From: C.DeRykus on 19 Apr 2010 12:19 On Apr 19, 8:51 am, slugger3113 <sst...(a)hi-beam.net> wrote: > Hi, I'm trying to get full/absolute URLs from relative links in HTML > documents. I've been trying to fudge this using File::Basename, > WWW::Mechanize, etc. but was wondering if there's a more ready-made > way to do this. > > For example, if my main doc is: > > http://www.abc.com/x/y/z/mydoc.html > > and it contains a relative link to: > > ../../otherdir/yourdoc.html > > how do I get the absolute URL to "yourdoc.html"? Using the above > modules I've been able to get: > > http://www.abc.com/x/y/z/../../otherdir/yourdoc.html > > when what I want is: > > http://www.abc.com/x/otherdir/yourdoc.html > > Of course I could try and parse all of the possible variations for > relative paths, but it's making my head hurt and I was wondering if > there's a module that could help with this.
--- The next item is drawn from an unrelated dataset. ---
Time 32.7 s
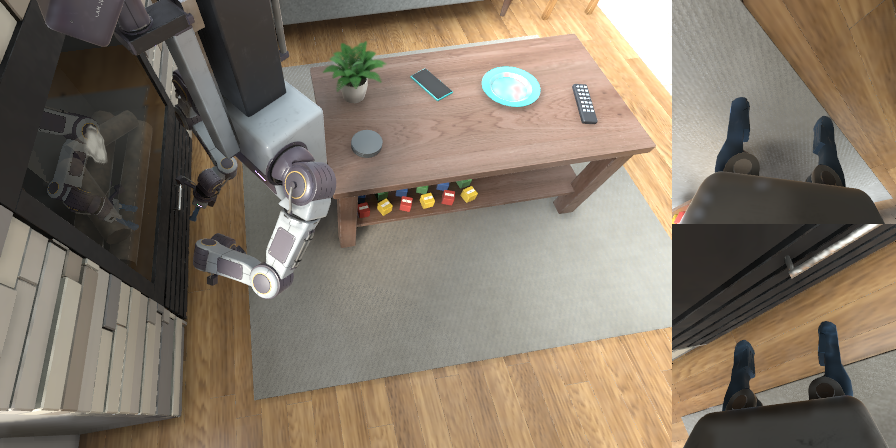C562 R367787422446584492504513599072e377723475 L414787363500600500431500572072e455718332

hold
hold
Any thoughts would be > appreciated. > See: perldoc URI eg, print URI->new_abs('../../otherdir/yourdoc.html' , 'http://www.abc.com/x/y/z/') -- Charles DeRykus
From: slugger3113 on 19 Apr 2010 12:24
On Apr 19, 11:07 am, Jürgen Exner <jurge...(a)hotmail.com> wrote: > For file names there is a module that will compute the canonical path, > but I can't remember the name right now. And I don't know if it will > work with URLs, either. > > jue Hm it looks like File::Spec will do what I want: my($dpath) = "/one/two/../three/four"; my $cpath = File::Spec->canonpath( $dpath ); print $cpath,$/; result: /one/three/four thanks for the tip on "canonical" (whatever that means)! Scott |